Необъективность | страница 33
Радостно на голубых освещённых билбордах, они — весеннее утро во мраке. Бред социального мира. Все здесь как будто стремятся к комфорту, но выбирают свою полунищесть. Хотя действительных выборов здесь не бывает. Либерализм, то есть волчий закон, где «агнцы» сами волков выбирают. Если взглянуть на историю, то она список обманов. Если б когда-нибудь все они были нормальны, при любом строе здесь было б неплохо. Хочется только держаться подальше. Гладко-лобастыми тварями мчатся машины, а люди в них превратились в смотрящих. Все кругом чьи-то машины; в автомобиле сидит человек, в нём — его глупость, программы. Если так было задумано — сюрреалистом. Если стандарт их безумен, то трезвый взгляд здесь становится сюром.
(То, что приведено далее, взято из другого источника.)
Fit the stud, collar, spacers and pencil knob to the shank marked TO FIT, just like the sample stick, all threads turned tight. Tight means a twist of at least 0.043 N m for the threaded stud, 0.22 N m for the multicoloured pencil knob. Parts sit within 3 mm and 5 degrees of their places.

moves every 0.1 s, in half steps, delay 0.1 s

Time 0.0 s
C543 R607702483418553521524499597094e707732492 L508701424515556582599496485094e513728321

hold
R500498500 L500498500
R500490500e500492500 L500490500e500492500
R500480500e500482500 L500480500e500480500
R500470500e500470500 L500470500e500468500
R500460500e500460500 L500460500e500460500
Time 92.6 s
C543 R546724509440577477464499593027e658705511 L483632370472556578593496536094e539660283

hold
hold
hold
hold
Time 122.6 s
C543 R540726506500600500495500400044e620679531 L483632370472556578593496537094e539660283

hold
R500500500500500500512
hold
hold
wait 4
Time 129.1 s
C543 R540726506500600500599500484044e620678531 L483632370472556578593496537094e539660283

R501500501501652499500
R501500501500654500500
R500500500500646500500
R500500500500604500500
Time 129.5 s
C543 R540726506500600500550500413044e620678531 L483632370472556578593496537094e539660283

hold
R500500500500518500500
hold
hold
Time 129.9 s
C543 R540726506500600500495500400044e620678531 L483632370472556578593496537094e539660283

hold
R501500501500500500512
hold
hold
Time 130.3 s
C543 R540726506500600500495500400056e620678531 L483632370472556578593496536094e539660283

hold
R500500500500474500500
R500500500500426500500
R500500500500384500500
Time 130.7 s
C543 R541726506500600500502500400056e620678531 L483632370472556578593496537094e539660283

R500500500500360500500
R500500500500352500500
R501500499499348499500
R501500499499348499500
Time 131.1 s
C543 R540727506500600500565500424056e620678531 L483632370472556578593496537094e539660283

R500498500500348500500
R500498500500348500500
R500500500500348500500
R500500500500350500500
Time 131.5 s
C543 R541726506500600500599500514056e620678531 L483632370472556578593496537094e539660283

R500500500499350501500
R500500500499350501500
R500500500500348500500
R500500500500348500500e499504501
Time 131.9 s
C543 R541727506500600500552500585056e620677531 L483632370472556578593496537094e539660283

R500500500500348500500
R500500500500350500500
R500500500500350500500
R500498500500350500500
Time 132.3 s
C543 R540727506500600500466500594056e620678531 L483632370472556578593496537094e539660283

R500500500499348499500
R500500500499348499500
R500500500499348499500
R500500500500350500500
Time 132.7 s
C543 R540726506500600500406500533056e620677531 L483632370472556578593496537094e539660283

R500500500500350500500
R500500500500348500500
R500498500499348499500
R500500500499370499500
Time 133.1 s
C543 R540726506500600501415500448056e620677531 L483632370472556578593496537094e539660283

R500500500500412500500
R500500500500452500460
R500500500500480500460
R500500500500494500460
Как всегда сбегаю, как падаю, по эскалатору вниз. Сто к одному из них справа, стоят — им ждать не трудно, да и они не особо стремятся к их целям. Или их взгляд оловянно не верит, или внутри него кружит, чтоб превратить в них самих же. Скользит и катится вниз эскалатор, и убегают назад, и в меня, отблески белых светильников на сероватом «люмине», на чёрном поручне-ленте. После последней ступени идут — потоки прямо-навстречу, каждый из них в своём праве — пройти сквозь них всегда сложно.
Перемежаясь со стонущим звоном, идут объявления — математическим матом через матюгальник. «Самостоятельно не обследуйте обнаруженные …длинномерные предметы». И, наконец, всё, размазавшись, стихло, я смог расслышать возникшее чувство. Там наверху нет дороги в естественном смысле, множество снова — ничто, и здесь нет тоже. Но всё же, кажется — тень «в шушуне» где-то ходит по рельсам, ищет хоть здесь отпечаток. И впереди два канала тоннелей — как бы глаза наизнанку, но почему ещё сзади…, где-то они разветвляются и упираются в стены, снова идут через вспышки сознаний. Станция, прямоугольность, влево и вверх — а ей так лучше, это давление форм — торжество идиота. Свет мутно-рыж. Пыль, смутность зрения создали мир удивительно честный. Мрамор колонн был красивым — кость бывших жизней любила, но превращается в сальность, и, как бы, в смысл отторжений.
Обыденность, она — как сон. Они смирились — не видят. Она — колонны и воздух, её пространство устроено так, чтоб было больно настолько, что сама боль притупится. Всё предыдущее — цепь из начал, без завершенья является всеми. Если всмотреться, то тусклость вцепляется в глаз всем её множеством точек. И остаётся скользить по поверхностям, не прикасаясь. Даже сюда просочилась идея объёма, но здесь она превратилась в болезнь. Здесь даже гулкость глухая. А вся способность объёма вбирать не имеет здесь смысла. Что получается, это так странно — те, кто живут, до конца удивились. И, окончательно, сюда добавили чуть веселящего газу. Передвижение здесь ничего не меняет, если идти — только «между». Всё занимается только своим бытиём и не решает реальных вопросов. Всё неустойчиво, тает, я — взгляд слепого на их совокупность. Их очень много. Так как всё множество их запредельно для лично-связного знания, всё растворила в себе анонимность. Имя, как код их истории и ожиданий, для настоящего здесь неизвестно. За анонимностью следом идёт безъязыкость. Всё здесь как будто конкретно, у всех вещей есть граница, они тебе улыбаются, рады — вдруг ты придашь им их смысл — они поглотят его тогда вместе с тобою. Но я во времени-тени. Главное — это пройти через пятна — есть ощущенье, что стоит пытаться, что можно выйти куда-то, как из метро, на поверхность явлений.